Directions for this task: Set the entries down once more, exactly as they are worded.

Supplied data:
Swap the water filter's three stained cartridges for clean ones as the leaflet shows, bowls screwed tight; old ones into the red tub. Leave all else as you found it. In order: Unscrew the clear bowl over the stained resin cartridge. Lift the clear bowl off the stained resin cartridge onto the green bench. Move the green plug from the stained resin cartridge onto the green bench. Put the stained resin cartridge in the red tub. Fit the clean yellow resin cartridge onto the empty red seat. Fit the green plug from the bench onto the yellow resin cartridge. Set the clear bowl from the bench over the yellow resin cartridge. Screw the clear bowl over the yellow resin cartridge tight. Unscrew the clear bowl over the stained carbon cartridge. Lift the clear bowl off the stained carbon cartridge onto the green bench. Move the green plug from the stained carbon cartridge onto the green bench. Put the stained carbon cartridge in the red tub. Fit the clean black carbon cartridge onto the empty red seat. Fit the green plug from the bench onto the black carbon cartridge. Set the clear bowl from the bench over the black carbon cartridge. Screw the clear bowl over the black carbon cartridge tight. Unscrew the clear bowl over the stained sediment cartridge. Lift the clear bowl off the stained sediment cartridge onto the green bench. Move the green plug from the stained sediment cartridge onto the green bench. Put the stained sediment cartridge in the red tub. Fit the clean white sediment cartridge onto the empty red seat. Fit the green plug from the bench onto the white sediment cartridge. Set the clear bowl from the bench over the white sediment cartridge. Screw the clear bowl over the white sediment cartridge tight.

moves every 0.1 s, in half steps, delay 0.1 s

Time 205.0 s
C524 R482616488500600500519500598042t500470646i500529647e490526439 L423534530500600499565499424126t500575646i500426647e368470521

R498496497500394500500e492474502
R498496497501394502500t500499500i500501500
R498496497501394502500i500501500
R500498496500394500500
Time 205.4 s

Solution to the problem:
Swap the water filter's three stained cartridges for clean ones as the leaflet shows, bowls screwed tight; old ones into the red tub. Leave all else as you found it. In order: Unscrew the clear bowl over the stained resin cartridge. Lift the clear bowl off the stained resin cartridge onto the green bench. Move the green plug from the stained resin cartridge onto the green bench. Put the stained resin cartridge in the red tub. Fit the clean yellow resin cartridge onto the empty red seat. Fit the green plug from the bench onto the yellow resin cartridge. Set the clear bowl from the bench over the yellow resin cartridge. Screw the clear bowl over the yellow resin cartridge tight. Unscrew the clear bowl over the stained carbon cartridge. Lift the clear bowl off the stained carbon cartridge onto the green bench. Move the green plug from the stained carbon cartridge onto the green bench. Put the stained carbon cartridge in the red tub. Fit the clean black carbon cartridge onto the empty red seat. Fit the green plug from the bench onto the black carbon cartridge. Set the clear bowl from the bench over the black carbon cartridge. Screw the clear bowl over the black carbon cartridge tight. Unscrew the clear bowl over the stained sediment cartridge. Lift the clear bowl off the stained sediment cartridge onto the green bench. Move the green plug from the stained sediment cartridge onto the green bench. Put the stained sediment cartridge in the red tub. Fit the clean white sediment cartridge onto the empty red seat. Fit the green plug from the bench onto the white sediment cartridge. Set the clear bowl from the bench over the white sediment cartridge. Screw the clear bowl over the white sediment cartridge tight.

moves every 0.1 s, in half steps, delay 0.1 s

Time 205.0 s
C524 R482616488500600500519500598042t500470646i500529647e490526439 L423534530500600499565499424126t500575646i500426647e368470521

R498496497500394500500e492474502
R498496497501394502500t500499500i500501500
R498496497501394502500i500501500
R500498496500394500500
Time 205.4 s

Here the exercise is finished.